Depends. If there's a totally different flow depending on the payload, i'd use differnt objects/functions to handle that or even use different endpoints. But the if would still be necessary, whether I'd check the payload, or make someone choose an endpoint or even use something like keyed services.
If it's something like subset/superset, e.g. user who executes some action and we do additional stuff depending on whether they're an admin or not, I'd have a User.cs class with a flag and then handle that request with a specific user and check whether they have right or not. In an if.

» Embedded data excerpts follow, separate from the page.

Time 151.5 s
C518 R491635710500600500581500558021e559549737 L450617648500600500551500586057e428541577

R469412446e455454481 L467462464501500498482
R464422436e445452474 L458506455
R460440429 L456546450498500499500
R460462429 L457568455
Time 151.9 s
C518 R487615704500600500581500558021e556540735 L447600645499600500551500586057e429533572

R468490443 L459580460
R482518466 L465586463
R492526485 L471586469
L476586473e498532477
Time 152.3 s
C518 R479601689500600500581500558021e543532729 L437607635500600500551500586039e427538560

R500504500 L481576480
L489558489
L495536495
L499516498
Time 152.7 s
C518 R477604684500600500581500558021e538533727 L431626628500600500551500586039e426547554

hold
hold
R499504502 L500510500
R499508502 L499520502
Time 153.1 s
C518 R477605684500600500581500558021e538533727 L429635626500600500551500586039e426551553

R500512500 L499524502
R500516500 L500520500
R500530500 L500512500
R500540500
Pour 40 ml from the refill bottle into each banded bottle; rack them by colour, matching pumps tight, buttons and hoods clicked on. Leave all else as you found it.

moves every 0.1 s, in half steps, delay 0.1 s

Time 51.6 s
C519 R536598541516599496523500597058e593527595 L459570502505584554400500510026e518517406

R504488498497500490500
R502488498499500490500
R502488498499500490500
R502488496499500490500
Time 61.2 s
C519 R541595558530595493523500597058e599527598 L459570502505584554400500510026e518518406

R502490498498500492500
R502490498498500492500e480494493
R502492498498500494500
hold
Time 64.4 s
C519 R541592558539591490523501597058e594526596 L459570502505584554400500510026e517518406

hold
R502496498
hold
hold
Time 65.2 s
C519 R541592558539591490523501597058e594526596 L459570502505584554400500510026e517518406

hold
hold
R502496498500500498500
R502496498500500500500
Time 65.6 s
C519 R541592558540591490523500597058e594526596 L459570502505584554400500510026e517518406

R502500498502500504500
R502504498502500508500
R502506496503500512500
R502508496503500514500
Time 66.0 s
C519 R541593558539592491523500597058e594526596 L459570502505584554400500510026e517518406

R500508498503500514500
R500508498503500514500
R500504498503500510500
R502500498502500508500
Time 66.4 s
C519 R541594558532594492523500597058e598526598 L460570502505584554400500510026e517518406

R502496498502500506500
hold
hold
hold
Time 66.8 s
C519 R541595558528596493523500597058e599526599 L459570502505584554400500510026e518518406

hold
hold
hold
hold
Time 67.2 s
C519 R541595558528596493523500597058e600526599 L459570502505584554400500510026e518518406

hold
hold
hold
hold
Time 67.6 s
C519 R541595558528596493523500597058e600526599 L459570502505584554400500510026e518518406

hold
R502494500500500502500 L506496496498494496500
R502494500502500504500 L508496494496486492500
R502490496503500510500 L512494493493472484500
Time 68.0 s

Great video, as it has become more likely like typescript.
This is good stuff
Embedded interface. First time seeing this. Not sure what to think of it.
Haha, yeah that was just a quick thing dont do that
2nd example is kind of an overkill. I get the point, but in this case, passing a selector function as a parameter was enough.
So you’re still replacing the if statement with an object, the downside of that is that you’re expecting the selector function to be the only thing that is different between the two.
Could you please make a video about autofac?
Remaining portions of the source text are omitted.